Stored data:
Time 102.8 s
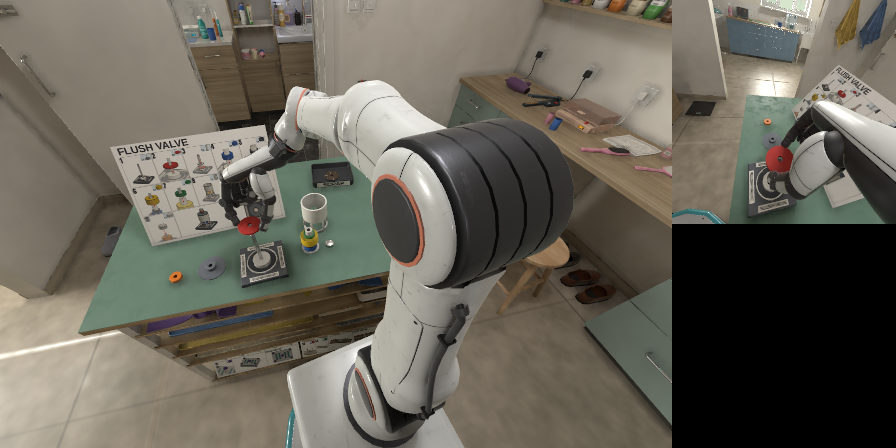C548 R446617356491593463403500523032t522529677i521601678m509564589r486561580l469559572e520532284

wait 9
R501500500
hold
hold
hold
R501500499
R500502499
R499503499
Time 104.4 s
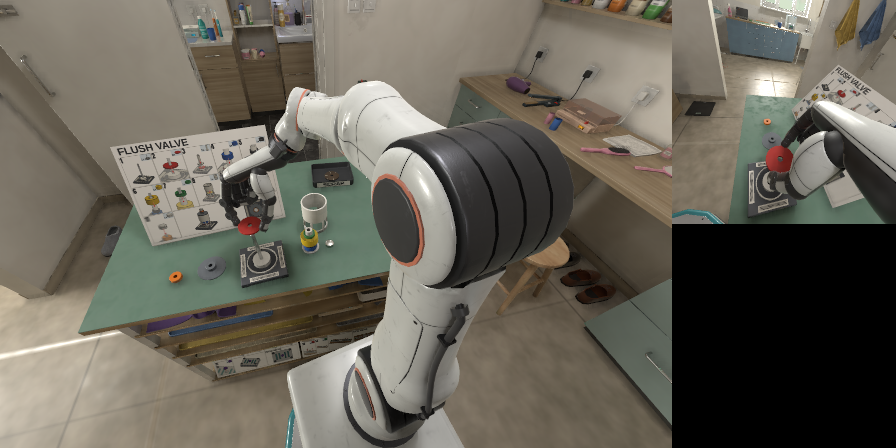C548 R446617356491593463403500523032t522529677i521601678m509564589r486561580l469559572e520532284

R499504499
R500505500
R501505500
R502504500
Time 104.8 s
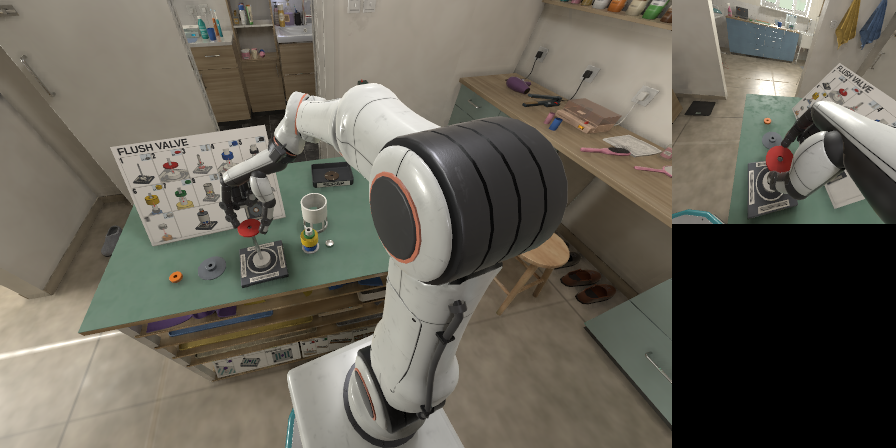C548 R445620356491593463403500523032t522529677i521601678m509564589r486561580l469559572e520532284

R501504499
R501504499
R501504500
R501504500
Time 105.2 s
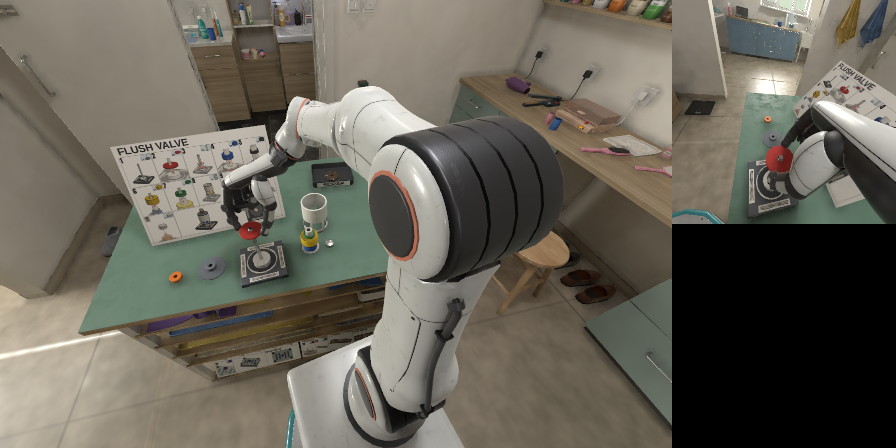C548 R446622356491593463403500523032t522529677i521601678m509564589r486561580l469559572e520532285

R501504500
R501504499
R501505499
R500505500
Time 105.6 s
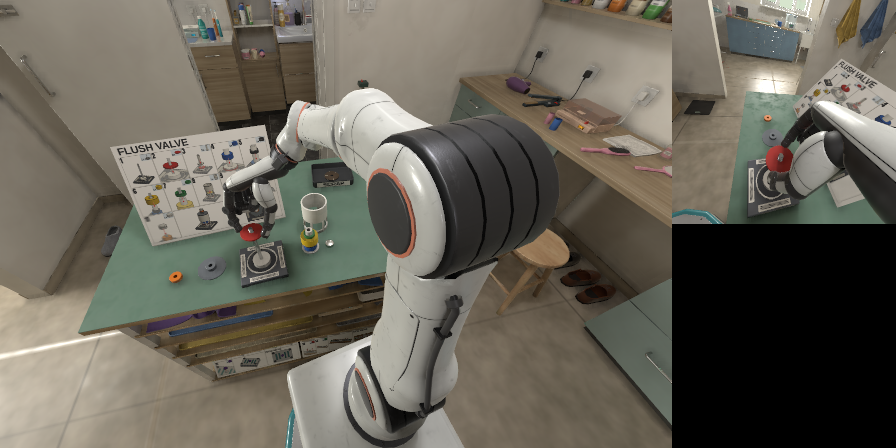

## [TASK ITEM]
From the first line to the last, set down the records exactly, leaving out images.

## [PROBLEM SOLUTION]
Time 102.8 s
C548 R446617356491593463403500523032t522529677i521601678m509564589r486561580l469559572e520532284

wait 9
R501500500
hold
hold
hold
R501500499
R500502499
R499503499
Time 104.4 s
C548 R446617356491593463403500523032t522529677i521601678m509564589r486561580l469559572e520532284

R499504499
R500505500
R501505500
R502504500
Time 104.8 s
C548 R445620356491593463403500523032t522529677i521601678m509564589r486561580l469559572e520532284

R501504499
R501504499
R501504500
R501504500
Time 105.2 s
C548 R446622356491593463403500523032t522529677i521601678m509564589r486561580l469559572e520532285

R501504500
R501504499
R501505499
R500505500
Time 105.6 s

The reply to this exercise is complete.